Among the ones in red were Capital Goods, FMCG, Metal and Oil & Gas indices down 0.3-0.6%.
The top gainers among the Sensex-30 were pharma names like Sun Pharma, Dr Reddys and Cipla up 0.6-2%.
BHEL, Tata Steel, Infosys, RIL, and Wipro up 0.2-1% were some the notable gainers.
Financial names like HDFC twins, SBI and Axis Bank added 0.2-0.5% ahead of the RBI Policy tomorrow.
Meanwhile, Bharti Airtel, Coal India, HUL, M&M, ITC, Hindalco, Sesa Sterlite and Hero MotoCorp down 0.5-1% were the top draggers.
The market breadth was positive on BSE owing to the strength in broader markets. 1,120 stocks advanced while 317 stocks declined on BSE.
Asian Market
Asian shares shrugged off Friday's Wall Street rebound in the face of political unrest in Hong Kong.Hong Kong shares dropped 2.3% to three-month lows in the worst unrest since China took back control of the former British colony two decades ago.

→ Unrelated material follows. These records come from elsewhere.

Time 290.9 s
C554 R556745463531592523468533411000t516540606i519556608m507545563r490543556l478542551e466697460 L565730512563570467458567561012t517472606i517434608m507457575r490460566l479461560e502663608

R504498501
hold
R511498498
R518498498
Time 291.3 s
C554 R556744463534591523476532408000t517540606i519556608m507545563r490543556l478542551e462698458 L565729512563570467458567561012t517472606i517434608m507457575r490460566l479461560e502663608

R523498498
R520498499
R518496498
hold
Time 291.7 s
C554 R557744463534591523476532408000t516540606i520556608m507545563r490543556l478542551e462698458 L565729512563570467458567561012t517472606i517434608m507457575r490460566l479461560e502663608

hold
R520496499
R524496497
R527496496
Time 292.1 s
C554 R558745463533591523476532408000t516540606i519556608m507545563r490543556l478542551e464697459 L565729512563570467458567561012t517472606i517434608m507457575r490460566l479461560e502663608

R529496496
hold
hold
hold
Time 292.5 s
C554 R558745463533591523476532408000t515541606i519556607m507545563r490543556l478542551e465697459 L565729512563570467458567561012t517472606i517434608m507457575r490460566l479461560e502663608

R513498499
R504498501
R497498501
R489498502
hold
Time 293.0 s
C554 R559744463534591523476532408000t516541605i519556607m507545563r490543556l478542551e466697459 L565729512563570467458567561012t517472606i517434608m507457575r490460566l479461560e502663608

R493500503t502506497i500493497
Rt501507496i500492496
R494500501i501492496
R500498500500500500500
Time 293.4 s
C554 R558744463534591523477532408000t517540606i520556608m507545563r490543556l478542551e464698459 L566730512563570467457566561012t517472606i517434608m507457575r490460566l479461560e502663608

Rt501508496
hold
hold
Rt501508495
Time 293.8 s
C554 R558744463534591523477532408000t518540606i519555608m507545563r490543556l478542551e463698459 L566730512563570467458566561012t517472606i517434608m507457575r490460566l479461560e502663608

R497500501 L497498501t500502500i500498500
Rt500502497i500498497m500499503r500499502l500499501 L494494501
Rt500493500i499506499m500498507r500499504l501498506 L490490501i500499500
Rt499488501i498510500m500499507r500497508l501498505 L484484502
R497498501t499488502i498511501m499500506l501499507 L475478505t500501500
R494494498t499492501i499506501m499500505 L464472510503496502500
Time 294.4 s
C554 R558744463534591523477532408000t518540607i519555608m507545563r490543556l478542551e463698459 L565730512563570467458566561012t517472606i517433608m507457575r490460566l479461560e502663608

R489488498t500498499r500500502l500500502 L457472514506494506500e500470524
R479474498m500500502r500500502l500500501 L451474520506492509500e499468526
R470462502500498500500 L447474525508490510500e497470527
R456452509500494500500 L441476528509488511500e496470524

MSCI's broadest index of Asia-Pacific shares outside Japan dropped 0.7%, hitting its lowest level since mid-May.
Even the usually calm Hong Kong-dollar, which is pegged to a narrow band against the U.S. dollar, slipped 0.1% to 7.761 against the greenback, its lowest level since March, as the street clashes affected some banks' operations.
Markets in mainland China have so far weathered the storm, however, with Shanghai shares rising 0.3%.
Japan's Nikkei average rose 0.7% after U.S. shares bounced on Friday from sell-off the day before, with the yen's weakness flattering the export sector.